From a technical standpoint (graphics, etc.), Gearhead Garage may not be at the top of it's game. However, if you pass up this title based on that aspect, you will be losing out on a fun time.
Gearhead Garage is a car enthusiasts dream. You take on the persona of a start-up mechanic, and from there you must try to make your way to the top. Buying cars, repairing them, and selling them are just some of the things that you do in Gearhead Garage.
The first thing that you have to do when you start the game is give your mechanic a name. From there, you open your own shop, with very little money. At the beginner's level (which is what everyone starts out at), people come into your shop with easy jobs. They may need a windshield fixed, or the carburetor repaired. What you have to do when they bring in the car is decide whether you want to (A) fix up their parts, (B) get some from the junkyard or (C) buy them from a catalogue. To help you make your choice, Mekada tells you what the cost is for each thing that you may want to do. For example, if it costs $10 to fix up the person's gearshift and it costs $2 to buy one that will have to be repaired from the junkyard, you are probably better off getting the one from the junkyard, because you will also get to keep the person's gearshift to repair for use at a later date.

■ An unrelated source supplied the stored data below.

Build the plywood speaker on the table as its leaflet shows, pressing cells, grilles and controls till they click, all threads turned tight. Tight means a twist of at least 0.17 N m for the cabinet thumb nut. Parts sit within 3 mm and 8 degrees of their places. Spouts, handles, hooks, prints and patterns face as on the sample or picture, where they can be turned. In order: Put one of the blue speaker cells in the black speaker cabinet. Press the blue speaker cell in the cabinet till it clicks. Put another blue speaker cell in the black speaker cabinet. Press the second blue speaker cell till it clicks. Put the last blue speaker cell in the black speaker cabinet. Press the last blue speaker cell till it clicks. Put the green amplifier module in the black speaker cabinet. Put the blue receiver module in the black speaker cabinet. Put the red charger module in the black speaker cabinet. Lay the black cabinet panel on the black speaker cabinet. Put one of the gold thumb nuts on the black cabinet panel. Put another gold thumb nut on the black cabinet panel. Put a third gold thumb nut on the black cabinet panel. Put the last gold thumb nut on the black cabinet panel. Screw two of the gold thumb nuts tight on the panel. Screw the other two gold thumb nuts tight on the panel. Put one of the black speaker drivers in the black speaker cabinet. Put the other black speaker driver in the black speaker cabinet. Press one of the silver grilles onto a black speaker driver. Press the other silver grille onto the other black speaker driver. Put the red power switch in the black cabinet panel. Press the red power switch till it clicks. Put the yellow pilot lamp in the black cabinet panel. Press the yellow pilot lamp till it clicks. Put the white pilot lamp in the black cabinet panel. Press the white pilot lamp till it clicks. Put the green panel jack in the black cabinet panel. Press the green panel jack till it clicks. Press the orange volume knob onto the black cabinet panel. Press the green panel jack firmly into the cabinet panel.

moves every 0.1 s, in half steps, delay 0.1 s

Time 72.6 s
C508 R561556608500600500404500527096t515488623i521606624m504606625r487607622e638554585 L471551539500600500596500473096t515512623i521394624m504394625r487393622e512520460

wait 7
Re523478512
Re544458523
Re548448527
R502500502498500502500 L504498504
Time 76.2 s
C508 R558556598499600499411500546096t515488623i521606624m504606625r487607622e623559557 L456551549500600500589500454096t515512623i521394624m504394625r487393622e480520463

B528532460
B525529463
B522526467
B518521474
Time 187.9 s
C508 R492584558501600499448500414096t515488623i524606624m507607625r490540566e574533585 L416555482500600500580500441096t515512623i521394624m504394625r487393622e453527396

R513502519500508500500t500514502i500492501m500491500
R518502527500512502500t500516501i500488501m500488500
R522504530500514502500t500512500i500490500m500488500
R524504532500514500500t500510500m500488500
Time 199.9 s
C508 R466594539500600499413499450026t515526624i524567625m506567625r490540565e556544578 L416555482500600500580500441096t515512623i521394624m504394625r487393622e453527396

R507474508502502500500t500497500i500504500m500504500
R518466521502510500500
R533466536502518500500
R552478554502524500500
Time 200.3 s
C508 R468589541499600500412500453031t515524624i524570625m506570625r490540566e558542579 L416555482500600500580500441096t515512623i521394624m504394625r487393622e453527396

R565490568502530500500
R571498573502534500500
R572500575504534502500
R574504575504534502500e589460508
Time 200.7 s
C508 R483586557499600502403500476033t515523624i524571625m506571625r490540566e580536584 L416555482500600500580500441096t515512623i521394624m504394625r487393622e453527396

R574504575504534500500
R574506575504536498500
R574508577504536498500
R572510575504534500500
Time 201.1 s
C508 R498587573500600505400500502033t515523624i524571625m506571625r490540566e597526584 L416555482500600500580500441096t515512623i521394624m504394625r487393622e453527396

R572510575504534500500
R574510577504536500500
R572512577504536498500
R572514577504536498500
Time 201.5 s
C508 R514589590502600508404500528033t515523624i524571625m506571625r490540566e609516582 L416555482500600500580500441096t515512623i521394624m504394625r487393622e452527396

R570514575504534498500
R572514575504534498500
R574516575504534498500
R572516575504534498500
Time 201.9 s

The amount of different things that you can do is cool. Going to the auction is a fun thing to do. You can bid on cars there that you may decide to fix up yourself, or scrap the pieces for cash from the junkyard. If you fix it up, you can decide to give it a new paint job, or put on some decals. After fixing it up, you can auction it off once again, or you can put it in your lot and hope to sell it. The game is really rather realistic in that sense. It gives you the feeling that you actually know what you are doing and are in control of it.
One thing that I didn't like was that you are led around a little too much, at least in the beginning. It is not that hard to do what your customers ask of you. I guess that is what it is like for a real mechanic, but I'm not sure. As you become more aware of what you are doing, the difficulty also increases. The jobs get harder, and the parts get more expensive. Furthermore, you cannot give back the car that you are working on unless you have done exactly what the customer has asked. This can sometimes be troublesome, because the game does not always tell you what exactly is wrong with what you have done.
Another thing that would have been cool but is not a big deal would have been if the cars in Gearhead Garage were real. If Mekada had gotten some licenses, this would have been the ultimate simulation.
Other than a few small problems, Gearhead Garage is a lot of fun. You do not have to be really interested in cars to try this game out, although it does help.
Graphics: Although lacking in terms of the beautiful graphics that can be seen is some racing games, the full 3D accessiblity of the cars and the lots helps make this game visually attractive.
Sound: The music is entertaining enough, and the sound effects when you remove parts and put them on are realistic.
Enjoyment: This game is surprisingly a lot of fun. The different things that you can do paired with the well-thought out options makes the game a lot of fun.
Replay Value: There is a lot of things to do here. Once you finish the tutorial mode you move to the free play mode in which you can do whatever you want (sell, buy, repair).
One of the most obscure car-related games ever made, Gearhead Garage is an interesting 'game' that is actually less interesting than it sounds. Like the semi-popular toy line it was based on, the goal in Gearhead Garage is to fix up cars brought to you by various customers in return for money. In the later stages of the game, you can spend the money you earn on auctioning broken cars, fix them, and then selling them on for profit.
For each car, there are three areas that you have to fix: the body, the engine, and the gear. You often have to visit the junkyard or car catalogue to buy new parts, but you can also sell parts you don't need to the junkyard. The game's decend 3D models lets you view the car from every angle, although it is sometimes difficult to fit the parts exactly.
Overall, I find Gearhead Garage quite interesting at first, but the lack of variety in cars and limited gameplay make it boring and repetitive after the first few missions. If you are a car fanatic who loves tinkering with cars such as Bronco and Escort, you might find Gearhead Garage fun enough to play all the way to the end. The rest of us would do well to stick to the simple-yet-fun Car Builder instead.